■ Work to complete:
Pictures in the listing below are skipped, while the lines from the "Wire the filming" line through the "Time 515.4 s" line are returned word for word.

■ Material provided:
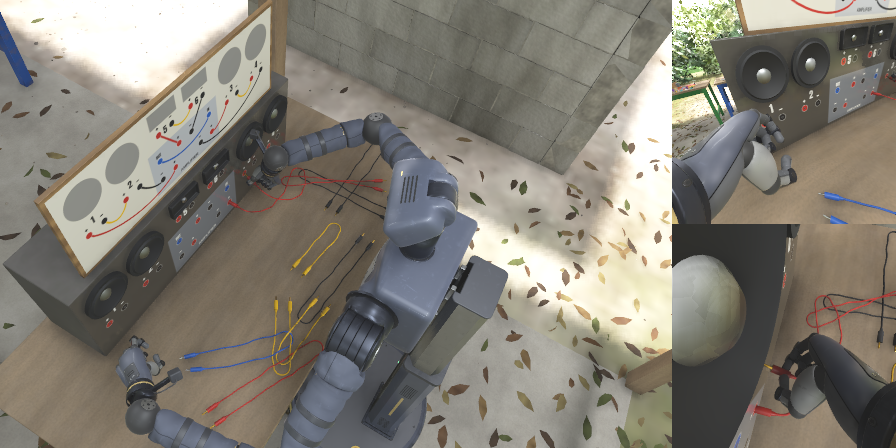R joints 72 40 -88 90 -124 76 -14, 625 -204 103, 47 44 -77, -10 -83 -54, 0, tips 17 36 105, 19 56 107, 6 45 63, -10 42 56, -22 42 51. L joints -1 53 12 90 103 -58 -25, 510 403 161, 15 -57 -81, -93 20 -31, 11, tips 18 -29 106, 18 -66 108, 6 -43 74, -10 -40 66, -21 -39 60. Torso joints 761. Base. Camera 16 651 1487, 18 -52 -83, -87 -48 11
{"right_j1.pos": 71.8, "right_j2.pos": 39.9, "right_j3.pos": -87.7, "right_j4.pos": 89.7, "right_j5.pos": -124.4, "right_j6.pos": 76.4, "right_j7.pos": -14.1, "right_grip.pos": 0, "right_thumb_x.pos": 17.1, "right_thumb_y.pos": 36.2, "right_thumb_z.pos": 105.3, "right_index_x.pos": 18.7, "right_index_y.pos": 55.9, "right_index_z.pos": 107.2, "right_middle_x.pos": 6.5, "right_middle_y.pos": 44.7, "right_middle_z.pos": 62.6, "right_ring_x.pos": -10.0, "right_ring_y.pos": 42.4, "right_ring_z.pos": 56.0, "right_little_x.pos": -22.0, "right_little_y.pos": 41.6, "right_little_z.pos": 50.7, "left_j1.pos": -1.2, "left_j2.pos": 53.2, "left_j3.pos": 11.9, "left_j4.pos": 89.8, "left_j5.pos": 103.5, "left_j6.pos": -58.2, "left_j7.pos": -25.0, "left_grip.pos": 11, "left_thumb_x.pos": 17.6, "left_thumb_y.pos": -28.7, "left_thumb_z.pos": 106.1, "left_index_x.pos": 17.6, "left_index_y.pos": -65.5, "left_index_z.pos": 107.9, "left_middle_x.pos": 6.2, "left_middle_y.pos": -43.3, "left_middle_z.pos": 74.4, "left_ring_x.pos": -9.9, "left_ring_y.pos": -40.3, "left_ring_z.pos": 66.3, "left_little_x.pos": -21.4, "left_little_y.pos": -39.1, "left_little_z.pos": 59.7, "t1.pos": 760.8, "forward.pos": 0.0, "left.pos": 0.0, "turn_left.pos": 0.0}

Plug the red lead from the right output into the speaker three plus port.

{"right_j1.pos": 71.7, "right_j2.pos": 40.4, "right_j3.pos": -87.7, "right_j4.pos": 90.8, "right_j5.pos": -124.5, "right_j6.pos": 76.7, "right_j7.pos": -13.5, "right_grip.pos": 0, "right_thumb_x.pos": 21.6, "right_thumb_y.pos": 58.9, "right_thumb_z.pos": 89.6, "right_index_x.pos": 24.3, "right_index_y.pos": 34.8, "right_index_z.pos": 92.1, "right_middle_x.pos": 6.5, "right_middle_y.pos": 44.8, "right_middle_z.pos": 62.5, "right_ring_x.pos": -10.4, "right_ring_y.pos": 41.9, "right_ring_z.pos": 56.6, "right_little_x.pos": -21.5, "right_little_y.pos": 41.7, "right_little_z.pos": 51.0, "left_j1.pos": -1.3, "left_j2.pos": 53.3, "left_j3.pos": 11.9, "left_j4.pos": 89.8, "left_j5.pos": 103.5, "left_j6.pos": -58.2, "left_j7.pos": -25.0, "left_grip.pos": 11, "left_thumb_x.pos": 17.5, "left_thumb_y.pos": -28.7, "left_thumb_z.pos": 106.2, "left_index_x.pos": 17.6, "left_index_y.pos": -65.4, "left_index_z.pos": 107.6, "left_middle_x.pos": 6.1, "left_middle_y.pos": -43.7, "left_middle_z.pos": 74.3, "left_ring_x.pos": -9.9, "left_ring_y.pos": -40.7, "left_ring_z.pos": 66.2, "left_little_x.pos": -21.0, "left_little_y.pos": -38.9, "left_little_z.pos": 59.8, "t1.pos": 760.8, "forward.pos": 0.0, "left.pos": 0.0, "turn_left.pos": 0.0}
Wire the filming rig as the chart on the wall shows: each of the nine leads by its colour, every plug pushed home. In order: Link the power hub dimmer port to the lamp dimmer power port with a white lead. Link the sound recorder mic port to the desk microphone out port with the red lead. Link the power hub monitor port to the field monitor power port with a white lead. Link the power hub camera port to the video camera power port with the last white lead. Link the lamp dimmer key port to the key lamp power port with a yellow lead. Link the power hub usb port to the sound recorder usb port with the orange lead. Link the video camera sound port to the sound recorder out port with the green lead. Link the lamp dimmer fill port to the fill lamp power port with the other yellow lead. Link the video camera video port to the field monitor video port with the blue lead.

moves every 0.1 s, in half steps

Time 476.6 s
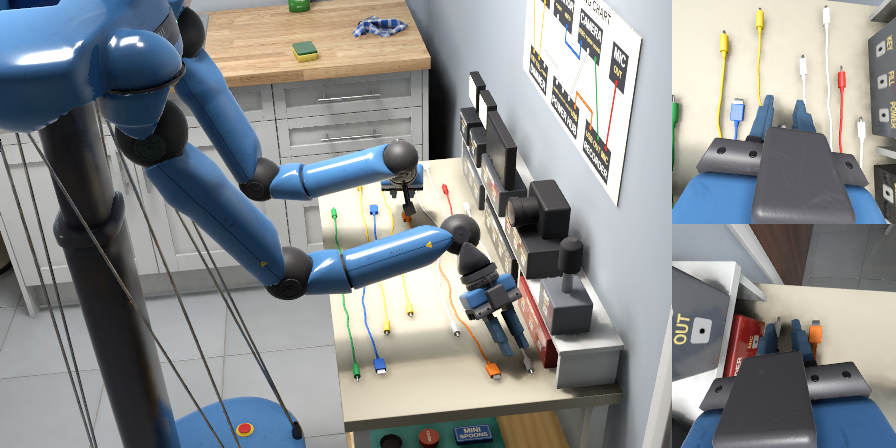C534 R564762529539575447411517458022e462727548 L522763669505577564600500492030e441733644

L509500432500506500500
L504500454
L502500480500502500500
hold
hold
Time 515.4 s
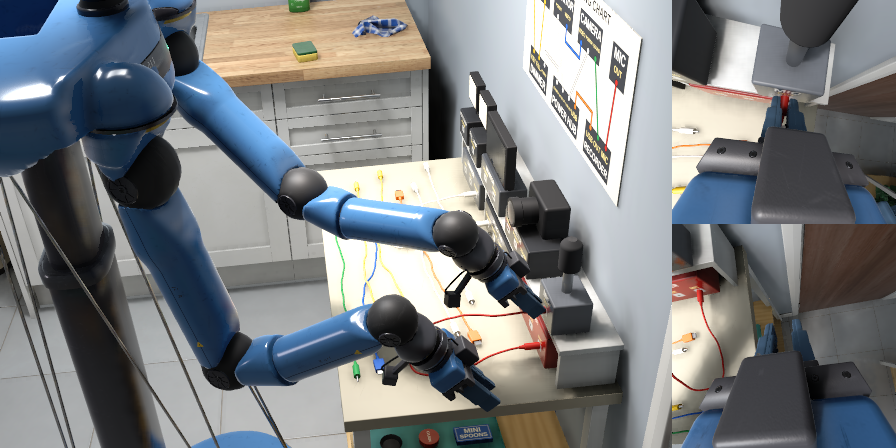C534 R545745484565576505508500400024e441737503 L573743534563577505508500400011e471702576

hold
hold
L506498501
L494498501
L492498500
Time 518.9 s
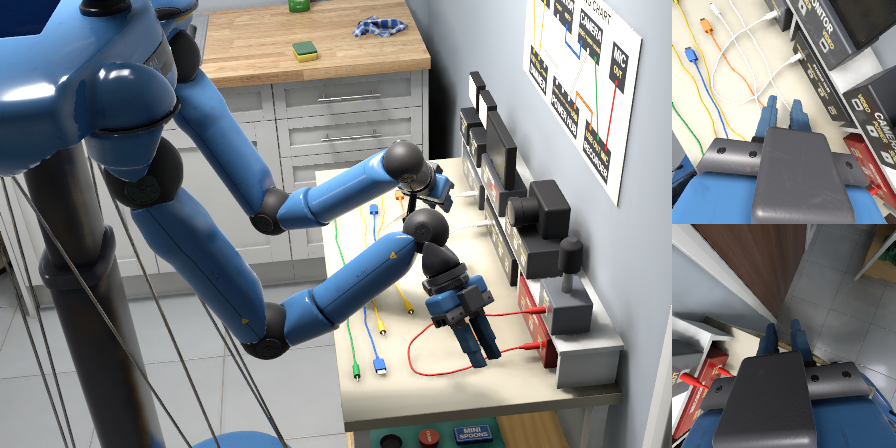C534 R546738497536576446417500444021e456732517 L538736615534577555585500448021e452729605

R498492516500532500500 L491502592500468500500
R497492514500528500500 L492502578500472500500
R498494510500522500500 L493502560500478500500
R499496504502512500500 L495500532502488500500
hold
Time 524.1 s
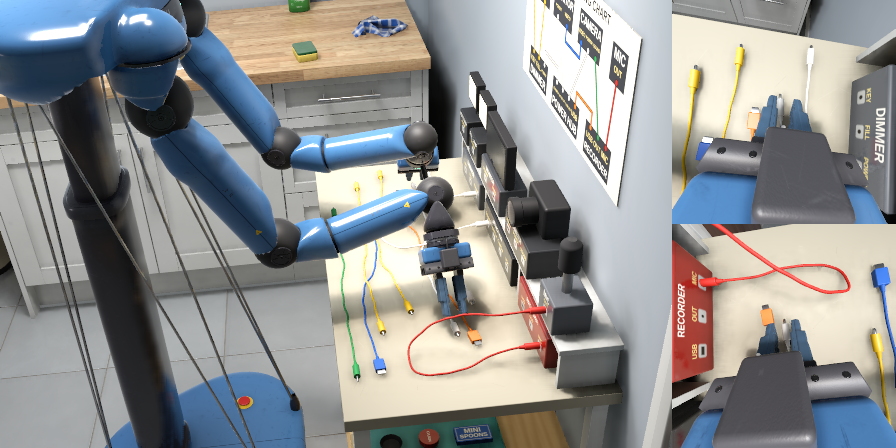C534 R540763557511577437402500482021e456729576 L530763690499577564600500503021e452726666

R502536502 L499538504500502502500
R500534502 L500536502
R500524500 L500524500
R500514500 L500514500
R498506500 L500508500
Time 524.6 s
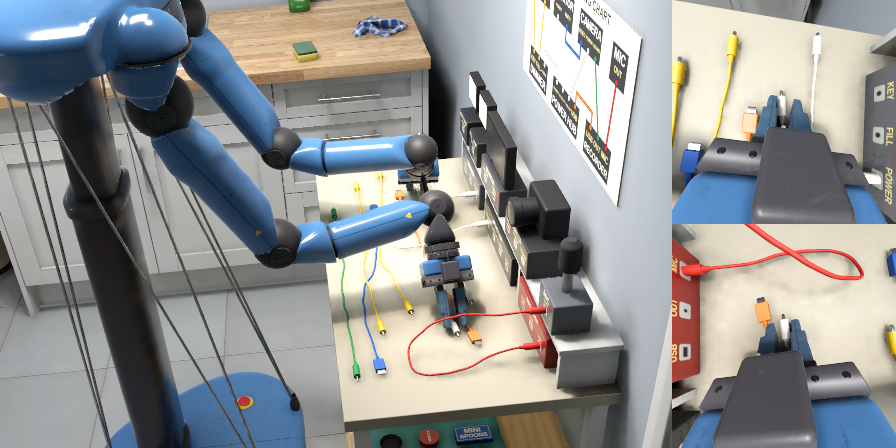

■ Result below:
Wire the filming rig as the chart on the wall shows: each of the nine leads by its colour, every plug pushed home. In order: Link the power hub dimmer port to the lamp dimmer power port with a white lead. Link the sound recorder mic port to the desk microphone out port with the red lead. Link the power hub monitor port to the field monitor power port with a white lead. Link the power hub camera port to the video camera power port with the last white lead. Link the lamp dimmer key port to the key lamp power port with a yellow lead. Link the power hub usb port to the sound recorder usb port with the orange lead. Link the video camera sound port to the sound recorder out port with the green lead. Link the lamp dimmer fill port to the fill lamp power port with the other yellow lead. Link the video camera video port to the field monitor video port with the blue lead.

moves every 0.1 s, in half steps

Time 476.6 s
C534 R564762529539575447411517458022e462727548 L522763669505577564600500492030e441733644

L509500432500506500500
L504500454
L502500480500502500500
hold
hold
Time 515.4 s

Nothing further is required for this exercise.